Затем, увлеченный своим рвением, г-н Бланки завершает разрушение своей теории кооперации, которую г-н Пасси уже так грубо пошатнул, следующим примером: «Г-н Дайи, один из самых просвещенных фермеров, вел учет для каждого участка земли и учет для каждого продукта; и он доказывает, что в течение тридцати лет один и тот же человек никогда не получал равных урожаев с одного и того же участка земли. Продукты варьировались от двадцати шести тысяч франков до девяти тысяч или семи тысяч франков, иногда опускаясь до трехсот франков. Есть также определенные продукты — например, картофель, — которые не удаются один раз из десяти. Как же тогда, при этих колебаниях и столь неопределенных доходах, можно установить равное распределение и единую заработную плату для рабочих? . . .»

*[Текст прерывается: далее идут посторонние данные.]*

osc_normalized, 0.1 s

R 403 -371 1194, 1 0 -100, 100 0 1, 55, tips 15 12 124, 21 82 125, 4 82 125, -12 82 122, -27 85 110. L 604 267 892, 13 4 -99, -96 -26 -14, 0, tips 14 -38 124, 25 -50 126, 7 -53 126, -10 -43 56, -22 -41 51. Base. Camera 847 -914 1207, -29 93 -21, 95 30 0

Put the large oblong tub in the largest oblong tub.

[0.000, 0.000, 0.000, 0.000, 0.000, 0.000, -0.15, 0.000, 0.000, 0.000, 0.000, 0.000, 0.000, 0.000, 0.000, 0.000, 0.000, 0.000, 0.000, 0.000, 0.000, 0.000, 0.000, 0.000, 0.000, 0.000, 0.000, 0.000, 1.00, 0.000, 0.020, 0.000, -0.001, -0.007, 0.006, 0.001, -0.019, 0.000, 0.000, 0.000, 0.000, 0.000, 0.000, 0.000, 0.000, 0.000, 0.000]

Можно было бы ответить, что колебания в продукте каждого участка земли просто указывают на то, что необходимо объединить собственников друг с другом после объединения рабочих с собственниками, что установило бы более полную солидарность: но это было бы предрешением самого вопроса, который г-н Бланки окончательно решает, после размышления, как недостижимый — а именно, организации труда. Кроме того, очевидно, что солидарность не добавила бы ни обола к общему богатству, и что, следовательно, она даже не затрагивает проблему разделения.

Короче говоря, прибыль, которой так завидуют и которая часто является весьма неопределенным делом для работодателей, далеко не покрывает разницу между фактической заработной платой и желаемой заработной платой; и прежний план г-на Бланки, жалкий в своих результатах и дезавуированный своим автором, стал бы бичом для обрабатывающей промышленности. Теперь, когда разделение труда отныне повсеместно установлено, аргумент обобщается и приводит нас к выводу, что НИЩЕТА ЯВЛЯЕТСЯ СЛЕДСТВИЕМ ТРУДА, так же как и праздности.

Ответ на это, и это излюбленный аргумент народа, таков: Увеличьте цену услуг; удвойте и утройте заработную плату.

Признаюсь, что если бы такое увеличение было возможно, это был бы полный успех, что бы ни говорил г-н Шевалье, которого нужно немного поправить в этом пункте.

По мнению г-на Шевалье, если цена на какой-либо товар увеличивается, другие виды будут расти в такой же пропорции, и никто не получит от этого выгоды.

Этот аргумент, который экономисты повторяли более века, столь же ложен, сколь и стар, и г-ну Шевалье, как инженеру, следовало бы исправить экономическую традицию. Если жалованье старшего клерка составляет десять франков в день, а заработная плата рабочего — четыре, то если доход каждого увеличится на пять франков, соотношение их состояний, которое раньше было как сто к сорока, станет впоследствии как сто к шестидесяти.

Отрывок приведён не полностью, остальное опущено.